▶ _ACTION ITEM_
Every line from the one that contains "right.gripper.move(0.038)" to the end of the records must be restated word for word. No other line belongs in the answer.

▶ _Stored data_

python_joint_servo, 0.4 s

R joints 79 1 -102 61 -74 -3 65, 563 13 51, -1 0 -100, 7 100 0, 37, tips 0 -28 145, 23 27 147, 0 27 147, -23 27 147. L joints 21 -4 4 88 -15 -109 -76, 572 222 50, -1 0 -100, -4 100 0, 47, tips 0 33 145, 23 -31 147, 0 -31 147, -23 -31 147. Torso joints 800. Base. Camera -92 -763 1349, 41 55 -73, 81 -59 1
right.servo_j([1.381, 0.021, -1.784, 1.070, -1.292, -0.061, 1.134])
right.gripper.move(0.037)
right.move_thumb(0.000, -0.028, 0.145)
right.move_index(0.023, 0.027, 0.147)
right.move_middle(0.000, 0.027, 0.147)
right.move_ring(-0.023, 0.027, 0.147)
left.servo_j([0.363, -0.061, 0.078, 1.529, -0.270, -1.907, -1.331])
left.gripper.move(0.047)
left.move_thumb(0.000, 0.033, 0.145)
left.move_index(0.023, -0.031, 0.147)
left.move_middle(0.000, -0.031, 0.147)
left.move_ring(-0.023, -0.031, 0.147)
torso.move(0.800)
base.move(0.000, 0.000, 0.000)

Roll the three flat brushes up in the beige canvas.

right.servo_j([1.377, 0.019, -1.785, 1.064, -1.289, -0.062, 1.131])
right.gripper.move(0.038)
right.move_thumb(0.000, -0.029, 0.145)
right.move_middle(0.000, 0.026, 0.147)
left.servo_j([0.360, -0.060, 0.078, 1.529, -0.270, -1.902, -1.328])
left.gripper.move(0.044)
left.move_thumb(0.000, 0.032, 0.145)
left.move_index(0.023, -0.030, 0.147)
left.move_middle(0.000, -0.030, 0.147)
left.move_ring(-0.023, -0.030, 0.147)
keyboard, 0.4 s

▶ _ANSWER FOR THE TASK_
right.gripper.move(0.038)
right.move_thumb(0.000, -0.029, 0.145)
right.move_middle(0.000, 0.026, 0.147)
left.servo_j([0.360, -0.060, 0.078, 1.529, -0.270, -1.902, -1.328])
left.gripper.move(0.044)
left.move_thumb(0.000, 0.032, 0.145)
left.move_index(0.023, -0.030, 0.147)
left.move_middle(0.000, -0.030, 0.147)
left.move_ring(-0.023, -0.030, 0.147)
keyboard, 0.4 s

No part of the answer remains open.